During that time I also made an Instagram page titled Guided Imagery. My conviction was that Tarot and Astrology could be great tools for self-reflection. I made an Instagram filter to do a daily card draw and curated 3 posts on the topic. In one of the posts, I referenced the brilliantly absurd Ocean-Chart map from Lewis Carroll’s nonsense poem The Hunting of the Snark /which I renamed to Life-Chart/.

In the poem, the Bellman—the eccentric captain of the expedition—brings the empty Ocean-Map to guide his crew. He dismisses all actual navigational tools as "merely conventional signs”. A joke on how complex systems feel arbitrary and often overwhelming to the layperson. The empty map gives the crew a sense of security, because they can “understand” it. Ignoring the fact it gives absolutely zero information.

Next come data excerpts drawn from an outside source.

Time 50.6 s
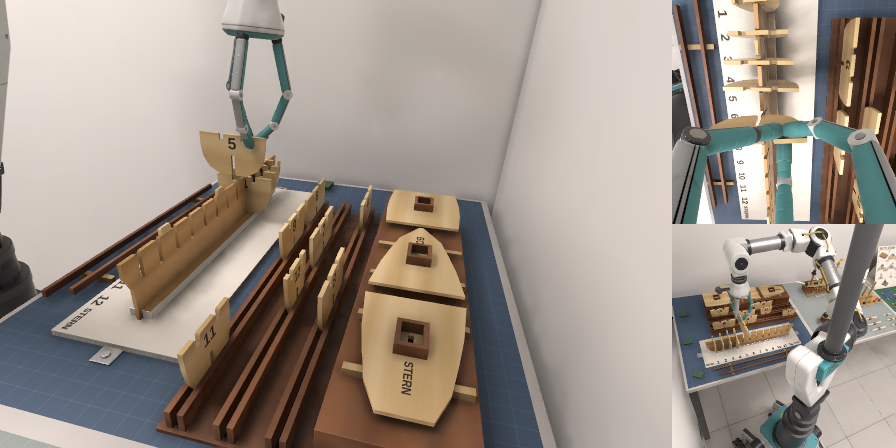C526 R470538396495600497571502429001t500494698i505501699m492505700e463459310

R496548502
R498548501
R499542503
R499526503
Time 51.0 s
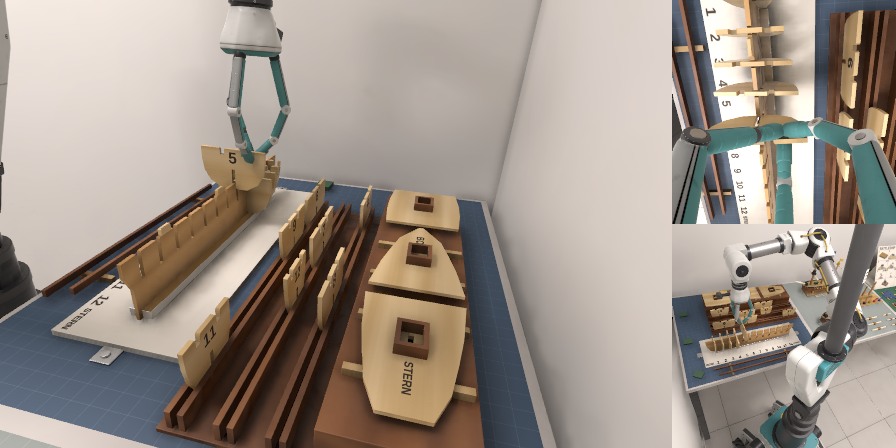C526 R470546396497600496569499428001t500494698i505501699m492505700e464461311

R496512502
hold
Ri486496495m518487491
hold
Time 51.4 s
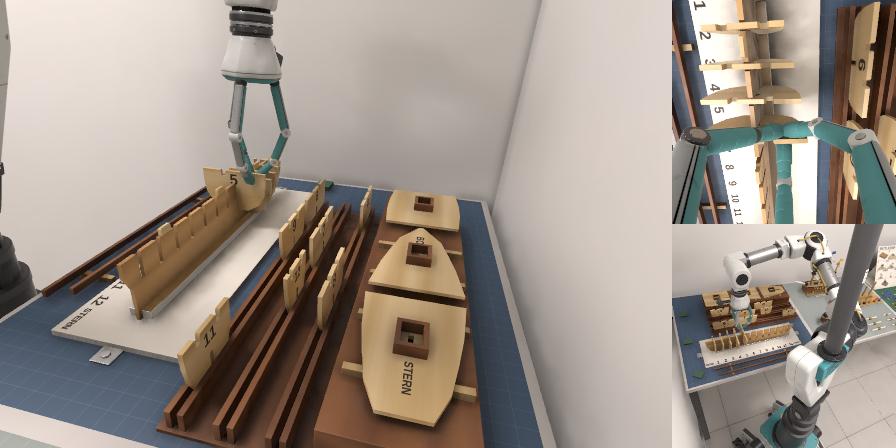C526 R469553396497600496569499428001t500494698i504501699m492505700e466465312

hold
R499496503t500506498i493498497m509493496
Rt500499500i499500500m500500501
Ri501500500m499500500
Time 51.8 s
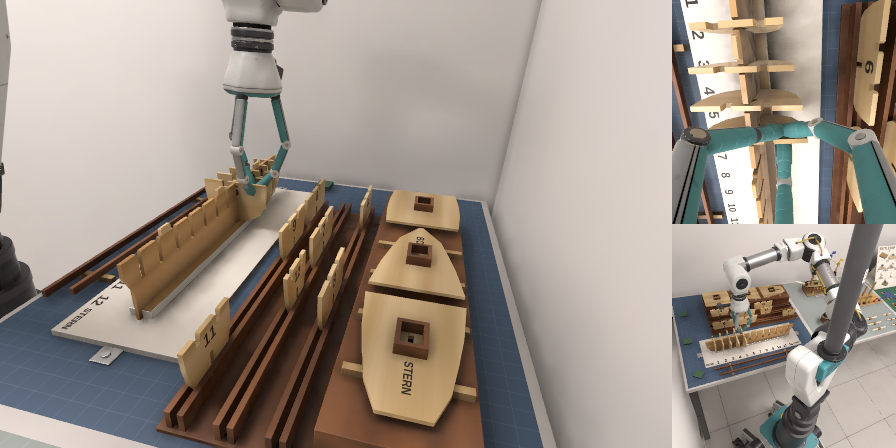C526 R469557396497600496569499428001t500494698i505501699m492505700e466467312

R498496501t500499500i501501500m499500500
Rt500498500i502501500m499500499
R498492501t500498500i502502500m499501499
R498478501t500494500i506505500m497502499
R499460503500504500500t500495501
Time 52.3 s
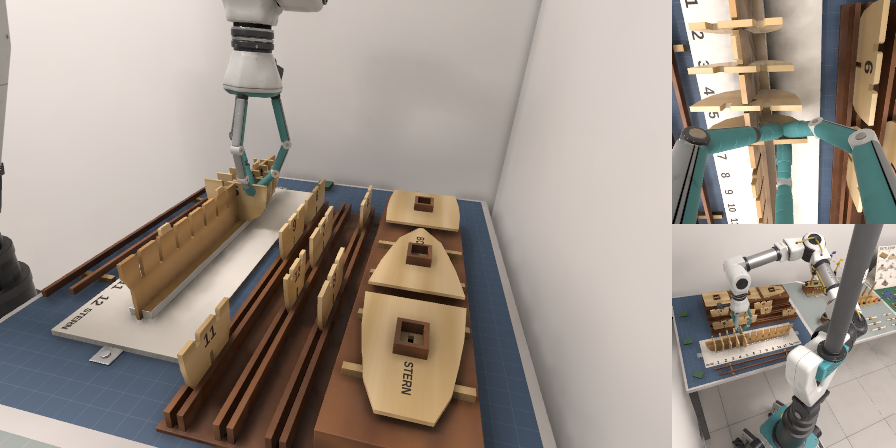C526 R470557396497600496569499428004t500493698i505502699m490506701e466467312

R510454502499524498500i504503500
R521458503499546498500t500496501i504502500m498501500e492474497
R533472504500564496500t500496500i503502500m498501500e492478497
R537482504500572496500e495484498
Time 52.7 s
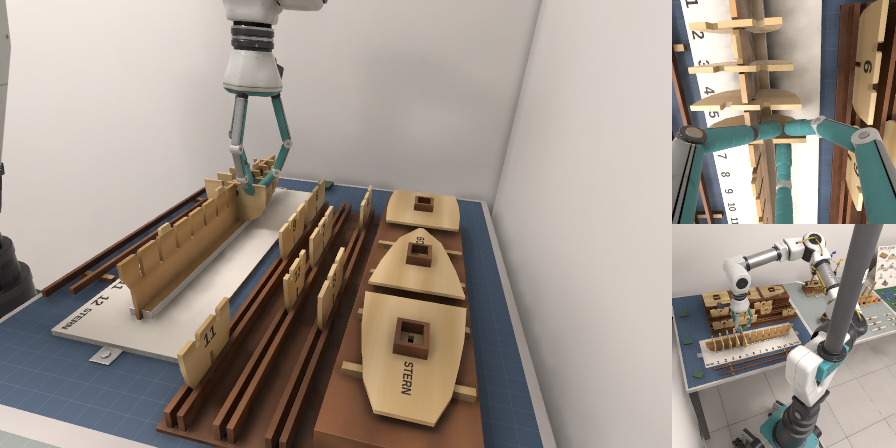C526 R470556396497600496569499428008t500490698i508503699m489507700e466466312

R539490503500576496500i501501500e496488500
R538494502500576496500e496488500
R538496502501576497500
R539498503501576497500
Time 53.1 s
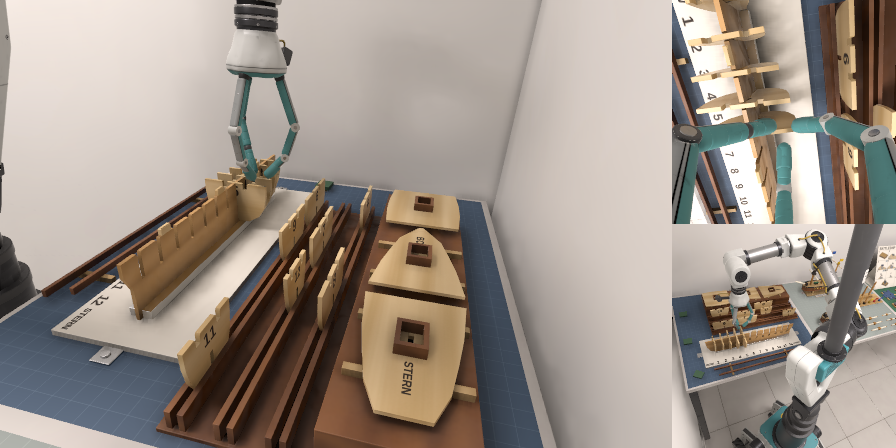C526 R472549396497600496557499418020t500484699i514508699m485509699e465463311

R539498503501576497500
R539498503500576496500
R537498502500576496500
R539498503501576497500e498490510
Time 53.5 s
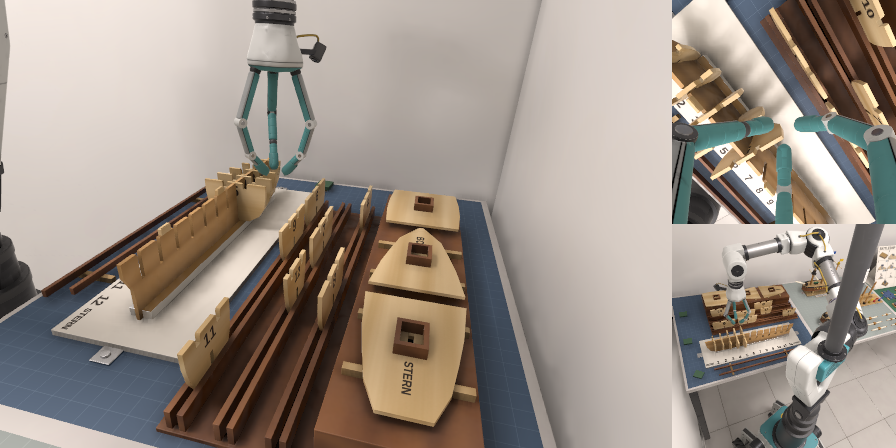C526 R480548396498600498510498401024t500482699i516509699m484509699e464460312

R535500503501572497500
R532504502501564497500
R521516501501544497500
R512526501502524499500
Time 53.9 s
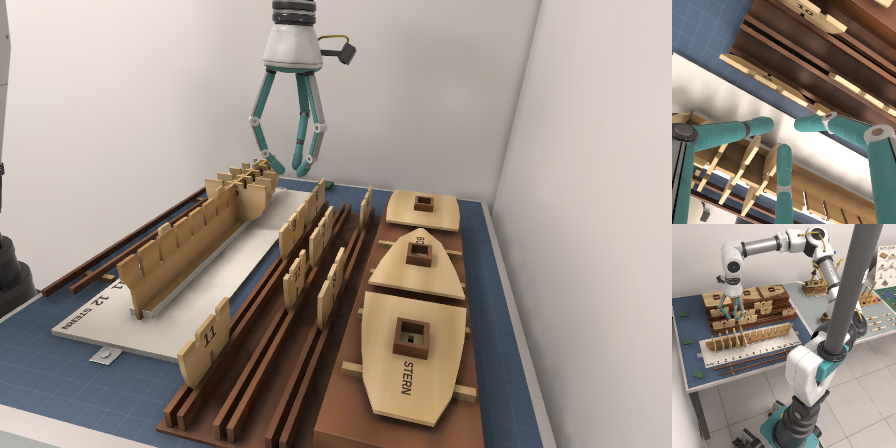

The Bellman’s crew loved the blank map, it gave them the feeling of having a map without the hard work of actual navigation. Astrology and Tarot offer a similar comfort through the illusion of scientific rigor. The sheer volume of charts, degrees, ephemerides, and mathematical aspects makes it look like a science. You have your sun, moon and rising sign. Different house systems (Placidus, Whole Sign, Campanus). You add in aspects (trines, squares, sextiles), planetary transits, progressions and decans. They’ve even added newly discovered celestial bodies! It makes you feel comfort by the idea that the universe has a strict, measurable order. Even if that order is so tangled that the astrologers most of the time end up relying on their “intuition”.

You can ask the cards, and the stars, as long as you don’t see too much of yourself in them. And what bad can come from knowing you’re “generous, warm and fiercely loyal” as a Leo? As long as you don’t start embodying and excusing being “dramatic, stubborn, and attention-seeking”. Rather than giving your money to astrologers, buy Confessions by St. Augustine. It is a beautiful introspection of a troubled life that finds faith and order in an uncertain world. Uncertainty will still come and surprise us all, but the least we can do is learn to live with it.
PS: The title of this post is from the amazing album Thank Your Lucky Stars by Beach House.
PPS: The day after I wrote this, a friend called stating that Mercury Retrograde had started, and we should be vigilant! She followed this up by telling me some mutual friends of ours are stranded in Doha because of the war in the Middle East—somehow connecting the two. Surreal.